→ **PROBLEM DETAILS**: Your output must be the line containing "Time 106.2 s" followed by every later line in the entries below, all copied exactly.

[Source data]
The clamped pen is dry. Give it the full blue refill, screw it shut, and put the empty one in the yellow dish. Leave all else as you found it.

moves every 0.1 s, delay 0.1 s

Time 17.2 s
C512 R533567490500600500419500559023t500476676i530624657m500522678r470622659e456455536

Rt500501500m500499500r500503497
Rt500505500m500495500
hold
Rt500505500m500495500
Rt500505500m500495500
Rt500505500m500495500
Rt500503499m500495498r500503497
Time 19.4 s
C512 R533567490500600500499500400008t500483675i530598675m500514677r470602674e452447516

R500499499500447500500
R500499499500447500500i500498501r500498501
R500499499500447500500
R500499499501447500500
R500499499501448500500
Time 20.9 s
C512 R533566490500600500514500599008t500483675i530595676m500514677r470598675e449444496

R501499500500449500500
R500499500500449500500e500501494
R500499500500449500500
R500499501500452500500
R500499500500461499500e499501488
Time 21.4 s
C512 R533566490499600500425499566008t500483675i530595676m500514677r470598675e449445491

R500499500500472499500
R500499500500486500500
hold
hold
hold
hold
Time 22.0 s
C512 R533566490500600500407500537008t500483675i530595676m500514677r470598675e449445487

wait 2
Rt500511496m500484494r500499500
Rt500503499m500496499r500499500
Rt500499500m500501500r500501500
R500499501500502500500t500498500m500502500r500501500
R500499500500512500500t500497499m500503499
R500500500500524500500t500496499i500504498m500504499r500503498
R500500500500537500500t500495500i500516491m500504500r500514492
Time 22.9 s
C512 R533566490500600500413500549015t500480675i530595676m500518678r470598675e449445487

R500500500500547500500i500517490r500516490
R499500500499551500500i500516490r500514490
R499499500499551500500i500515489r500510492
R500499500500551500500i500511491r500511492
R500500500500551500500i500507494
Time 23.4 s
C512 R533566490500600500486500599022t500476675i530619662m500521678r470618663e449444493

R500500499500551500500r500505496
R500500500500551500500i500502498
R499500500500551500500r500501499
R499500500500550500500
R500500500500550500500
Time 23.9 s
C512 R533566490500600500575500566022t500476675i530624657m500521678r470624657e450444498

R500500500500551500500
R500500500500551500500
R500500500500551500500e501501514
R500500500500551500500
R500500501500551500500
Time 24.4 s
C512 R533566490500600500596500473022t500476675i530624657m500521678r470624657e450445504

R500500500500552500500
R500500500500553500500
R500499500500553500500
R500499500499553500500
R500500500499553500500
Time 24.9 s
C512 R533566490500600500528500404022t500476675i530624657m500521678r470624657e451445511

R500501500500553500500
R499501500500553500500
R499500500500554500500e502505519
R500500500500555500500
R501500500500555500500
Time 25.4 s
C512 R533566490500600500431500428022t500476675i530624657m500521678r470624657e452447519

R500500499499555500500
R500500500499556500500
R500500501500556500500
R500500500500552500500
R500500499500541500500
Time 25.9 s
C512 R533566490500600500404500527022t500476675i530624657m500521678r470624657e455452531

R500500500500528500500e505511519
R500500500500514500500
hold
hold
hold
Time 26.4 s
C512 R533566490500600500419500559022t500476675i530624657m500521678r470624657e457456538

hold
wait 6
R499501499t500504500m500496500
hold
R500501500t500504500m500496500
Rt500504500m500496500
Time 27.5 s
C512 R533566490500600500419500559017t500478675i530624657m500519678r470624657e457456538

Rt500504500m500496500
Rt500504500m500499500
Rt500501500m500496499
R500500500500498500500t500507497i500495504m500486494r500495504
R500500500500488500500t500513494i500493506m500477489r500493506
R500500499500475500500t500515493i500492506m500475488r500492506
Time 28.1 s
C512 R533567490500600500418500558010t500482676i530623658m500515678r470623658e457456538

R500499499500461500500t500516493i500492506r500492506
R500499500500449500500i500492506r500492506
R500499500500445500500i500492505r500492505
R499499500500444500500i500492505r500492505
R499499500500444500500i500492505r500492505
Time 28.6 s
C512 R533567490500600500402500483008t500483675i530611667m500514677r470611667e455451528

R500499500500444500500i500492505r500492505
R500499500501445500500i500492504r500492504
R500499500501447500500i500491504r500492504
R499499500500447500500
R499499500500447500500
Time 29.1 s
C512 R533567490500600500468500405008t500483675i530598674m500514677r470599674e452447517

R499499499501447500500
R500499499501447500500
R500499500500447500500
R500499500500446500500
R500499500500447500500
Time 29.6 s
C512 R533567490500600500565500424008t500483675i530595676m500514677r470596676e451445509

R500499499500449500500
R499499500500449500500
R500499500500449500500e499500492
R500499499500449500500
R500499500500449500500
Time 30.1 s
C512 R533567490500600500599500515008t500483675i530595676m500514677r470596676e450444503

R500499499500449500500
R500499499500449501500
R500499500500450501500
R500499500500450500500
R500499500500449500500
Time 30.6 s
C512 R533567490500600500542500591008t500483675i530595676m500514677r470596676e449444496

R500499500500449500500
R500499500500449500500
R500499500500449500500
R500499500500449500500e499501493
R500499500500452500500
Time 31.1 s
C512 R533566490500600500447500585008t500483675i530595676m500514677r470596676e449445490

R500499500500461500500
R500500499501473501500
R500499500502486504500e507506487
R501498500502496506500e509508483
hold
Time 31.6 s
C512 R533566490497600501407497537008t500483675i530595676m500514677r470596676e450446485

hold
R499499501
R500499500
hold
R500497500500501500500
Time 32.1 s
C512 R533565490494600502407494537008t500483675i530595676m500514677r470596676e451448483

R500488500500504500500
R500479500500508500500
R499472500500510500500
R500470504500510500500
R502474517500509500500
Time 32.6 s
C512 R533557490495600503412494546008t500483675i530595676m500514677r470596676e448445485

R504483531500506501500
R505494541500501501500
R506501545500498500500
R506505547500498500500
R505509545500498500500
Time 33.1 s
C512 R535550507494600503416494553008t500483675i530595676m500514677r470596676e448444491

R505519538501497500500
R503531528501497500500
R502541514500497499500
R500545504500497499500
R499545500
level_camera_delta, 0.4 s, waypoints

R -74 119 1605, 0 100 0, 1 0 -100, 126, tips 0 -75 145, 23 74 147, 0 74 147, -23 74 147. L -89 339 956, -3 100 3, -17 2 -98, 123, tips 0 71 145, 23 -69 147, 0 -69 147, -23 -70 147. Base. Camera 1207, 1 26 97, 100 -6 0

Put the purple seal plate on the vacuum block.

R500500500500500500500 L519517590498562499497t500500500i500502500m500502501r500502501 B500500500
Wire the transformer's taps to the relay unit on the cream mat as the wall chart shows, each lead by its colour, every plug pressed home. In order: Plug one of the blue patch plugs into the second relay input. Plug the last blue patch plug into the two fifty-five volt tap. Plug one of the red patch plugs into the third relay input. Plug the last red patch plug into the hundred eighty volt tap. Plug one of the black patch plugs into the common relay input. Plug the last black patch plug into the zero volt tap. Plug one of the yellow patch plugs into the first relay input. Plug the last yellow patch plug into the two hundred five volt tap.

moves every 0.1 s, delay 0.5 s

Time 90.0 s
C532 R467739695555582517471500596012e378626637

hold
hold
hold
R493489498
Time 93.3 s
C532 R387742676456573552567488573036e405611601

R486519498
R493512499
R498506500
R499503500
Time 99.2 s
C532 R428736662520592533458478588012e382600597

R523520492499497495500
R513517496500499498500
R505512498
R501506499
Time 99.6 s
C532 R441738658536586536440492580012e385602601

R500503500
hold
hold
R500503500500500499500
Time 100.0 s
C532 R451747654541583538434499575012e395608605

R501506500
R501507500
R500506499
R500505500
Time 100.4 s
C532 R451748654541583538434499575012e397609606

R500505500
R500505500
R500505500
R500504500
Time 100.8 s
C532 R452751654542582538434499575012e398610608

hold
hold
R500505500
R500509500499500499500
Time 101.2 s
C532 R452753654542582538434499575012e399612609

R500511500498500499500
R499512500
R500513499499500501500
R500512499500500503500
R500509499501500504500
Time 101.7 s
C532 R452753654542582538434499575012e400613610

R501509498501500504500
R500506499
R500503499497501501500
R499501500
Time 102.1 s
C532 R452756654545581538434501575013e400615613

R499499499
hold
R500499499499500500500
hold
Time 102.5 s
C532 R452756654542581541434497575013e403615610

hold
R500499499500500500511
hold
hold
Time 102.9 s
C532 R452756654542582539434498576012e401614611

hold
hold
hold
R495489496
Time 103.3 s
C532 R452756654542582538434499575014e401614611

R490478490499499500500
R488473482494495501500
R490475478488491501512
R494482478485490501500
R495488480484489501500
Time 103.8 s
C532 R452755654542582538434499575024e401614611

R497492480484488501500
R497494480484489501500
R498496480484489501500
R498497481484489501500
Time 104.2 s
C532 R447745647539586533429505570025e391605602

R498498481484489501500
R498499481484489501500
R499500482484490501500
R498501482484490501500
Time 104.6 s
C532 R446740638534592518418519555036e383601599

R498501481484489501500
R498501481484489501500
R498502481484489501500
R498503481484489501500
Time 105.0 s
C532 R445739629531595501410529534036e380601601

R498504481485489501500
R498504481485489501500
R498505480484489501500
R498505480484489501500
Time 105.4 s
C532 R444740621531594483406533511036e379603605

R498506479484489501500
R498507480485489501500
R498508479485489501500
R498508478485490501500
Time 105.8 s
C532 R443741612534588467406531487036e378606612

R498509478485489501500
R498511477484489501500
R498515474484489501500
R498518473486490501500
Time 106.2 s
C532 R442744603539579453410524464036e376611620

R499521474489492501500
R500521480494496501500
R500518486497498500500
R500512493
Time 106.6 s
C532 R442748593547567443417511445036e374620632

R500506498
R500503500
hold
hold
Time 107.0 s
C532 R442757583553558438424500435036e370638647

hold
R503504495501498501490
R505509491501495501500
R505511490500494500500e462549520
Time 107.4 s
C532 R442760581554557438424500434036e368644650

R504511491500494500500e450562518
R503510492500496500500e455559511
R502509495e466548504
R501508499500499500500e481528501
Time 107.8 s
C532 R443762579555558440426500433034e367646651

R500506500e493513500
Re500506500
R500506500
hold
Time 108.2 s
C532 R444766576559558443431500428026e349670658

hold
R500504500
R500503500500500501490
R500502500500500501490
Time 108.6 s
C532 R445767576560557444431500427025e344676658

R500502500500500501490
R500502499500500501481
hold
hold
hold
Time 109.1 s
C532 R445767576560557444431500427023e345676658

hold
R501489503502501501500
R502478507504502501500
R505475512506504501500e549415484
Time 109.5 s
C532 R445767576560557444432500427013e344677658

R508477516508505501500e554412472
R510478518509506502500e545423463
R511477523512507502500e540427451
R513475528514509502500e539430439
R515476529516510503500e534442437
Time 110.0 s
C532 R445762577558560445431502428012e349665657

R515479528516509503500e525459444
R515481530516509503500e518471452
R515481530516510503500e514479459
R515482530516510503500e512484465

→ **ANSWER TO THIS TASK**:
Time 106.2 s
C532 R442744603539579453410524464036e376611620

R499521474489492501500
R500521480494496501500
R500518486497498500500
R500512493
Time 106.6 s
C532 R442748593547567443417511445036e374620632

R500506498
R500503500
hold
hold
Time 107.0 s
C532 R442757583553558438424500435036e370638647

hold
R503504495501498501490
R505509491501495501500
R505511490500494500500e462549520
Time 107.4 s
C532 R442760581554557438424500434036e368644650

R504511491500494500500e450562518
R503510492500496500500e455559511
R502509495e466548504
R501508499500499500500e481528501
Time 107.8 s
C532 R443762579555558440426500433034e367646651

R500506500e493513500
Re500506500
R500506500
hold
Time 108.2 s
C532 R444766576559558443431500428026e349670658

hold
R500504500
R500503500500500501490
R500502500500500501490
Time 108.6 s
C532 R445767576560557444431500427025e344676658

R500502500500500501490
R500502499500500501481
hold
hold
hold
Time 109.1 s
C532 R445767576560557444431500427023e345676658

hold
R501489503502501501500
R502478507504502501500
R505475512506504501500e549415484
Time 109.5 s
C532 R445767576560557444432500427013e344677658

R508477516508505501500e554412472
R510478518509506502500e545423463
R511477523512507502500e540427451
R513475528514509502500e539430439
R515476529516510503500e534442437
Time 110.0 s
C532 R445762577558560445431502428012e349665657

R515479528516509503500e525459444
R515481530516509503500e518471452
R515481530516510503500e514479459
R515482530516510503500e512484465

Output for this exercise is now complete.